Medicaid is a federal entitlement program that provides health care coverage to Americans with low income and assets. Although the states administer Medicaid for their residents, there is a core group of services, known as mandatory services, they must provide. One of these services is the provision of nursing facility services for individuals who are at least 21 years old. The federal government dictates that only certain types of costs may be charged to residents of these facilities.

What Type of Institution Qualifies as a Nursing Facility?

Nursing facilities usually provide at least three types of care: skilled nursing care, rehabilitation services, and health-related care. The first type, skilled nursing care, includes services that can only be provided by a licensed nurse. The second type, rehabilitation services, includes rehabilitation care provided to residents who are sick, disabled, or injured. They include both services designed to improve skills and services designed to maintain abilities a resident already possesses. Health-related care is the third type of service usually provided by a nursing facility. This consists of items of care that cannot be provided other than in an institutional setting. Nursing facility services such as these must be provided to individuals 21 years or older by every state’s Medicaid program.
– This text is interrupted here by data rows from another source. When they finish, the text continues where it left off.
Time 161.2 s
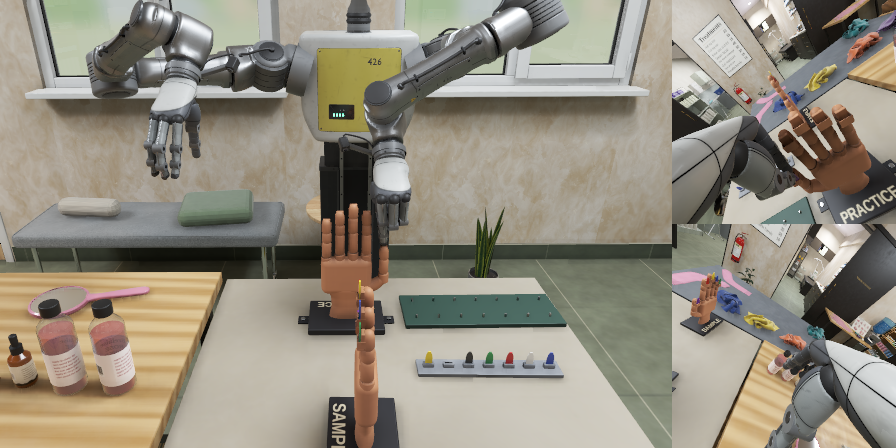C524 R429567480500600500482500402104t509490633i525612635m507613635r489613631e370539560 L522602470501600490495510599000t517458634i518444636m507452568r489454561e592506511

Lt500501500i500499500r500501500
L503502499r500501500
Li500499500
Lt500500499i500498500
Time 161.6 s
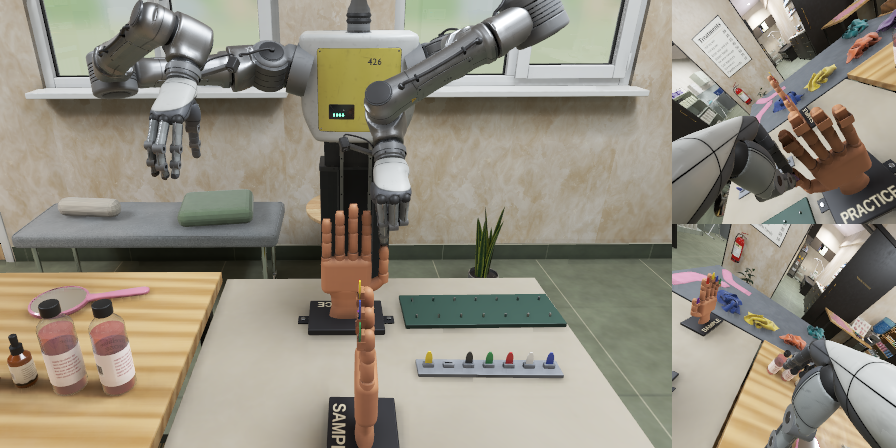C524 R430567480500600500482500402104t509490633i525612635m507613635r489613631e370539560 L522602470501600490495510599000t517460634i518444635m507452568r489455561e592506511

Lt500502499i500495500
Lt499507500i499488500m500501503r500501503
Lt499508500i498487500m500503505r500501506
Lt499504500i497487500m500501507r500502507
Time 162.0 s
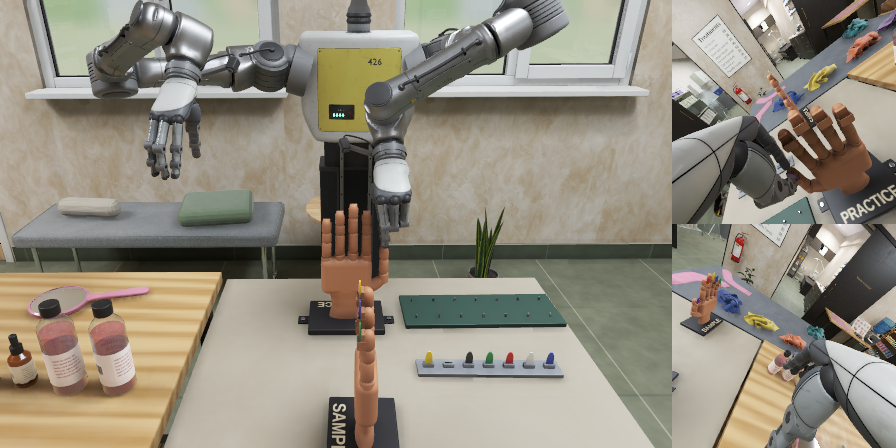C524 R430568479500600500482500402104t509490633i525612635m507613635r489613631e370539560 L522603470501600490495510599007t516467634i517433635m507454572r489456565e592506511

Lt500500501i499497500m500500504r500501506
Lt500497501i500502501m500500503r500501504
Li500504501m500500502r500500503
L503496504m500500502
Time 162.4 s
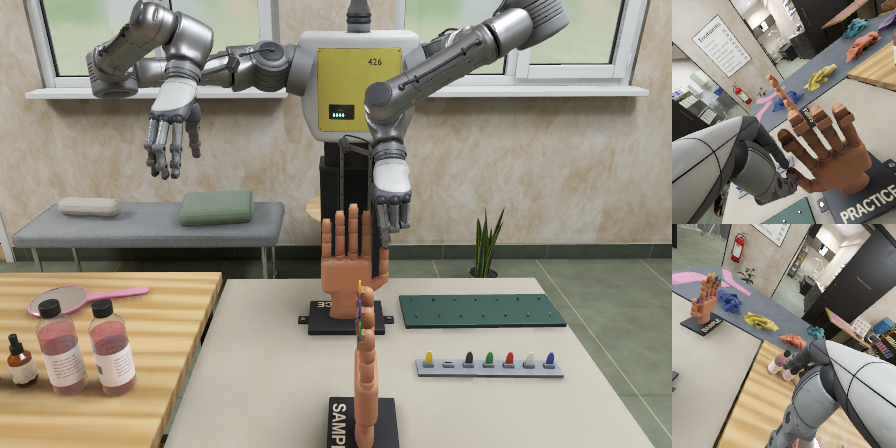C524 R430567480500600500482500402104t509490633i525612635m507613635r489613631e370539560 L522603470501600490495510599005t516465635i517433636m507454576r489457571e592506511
What Items and Services May Be Charged to a Resident?

Several types of items and services may not be charged to Medicare or Medicaid residents of nursing facilities. The most obvious services that must be absorbed by the facility are room and board maintenance services, nursing services, and dietary and meal services. However, nursing facilities must also provide, at no cost to these residents, medical social services, activities, and routine personal hygiene items and services. Some of the personal hygiene services that cannot be charged to Medicaid residents are assistance with bathing, personal laundry, and hair and nail hygiene. Routine personal hygiene items that may not be charged to them include hair, body, and tooth hygiene supplies, including denture supplies, dental floss, and lotion; tissues, cotton balls and swabs, incontinence supplies, and sanitary napkins; and towels, washcloths, and gowns.

What Items and Services May Not Be Charged to a Resident?

Certain items and services may be charged to Medicaid or Medicare nursing facility residents if three prerequisites are met: (1) the resident must request the item or service; (2) the facility must tell the resident that the item or service will be charged to him or her; and (3) neither Medicaid nor Medicare pays for the service. If changes are made to the cost of these items or services, residents must be told.

Examples of services that may be charged to residents include private nurses and aides and private rooms that are not therapeutically necessary; appliances such as televisions, telephones, and radios; personal comfort items, such as smoking supplies, sweets, and reading materials; cosmetic and hygiene items or services greater than those provided by Medicaid or Medicare; and clothing.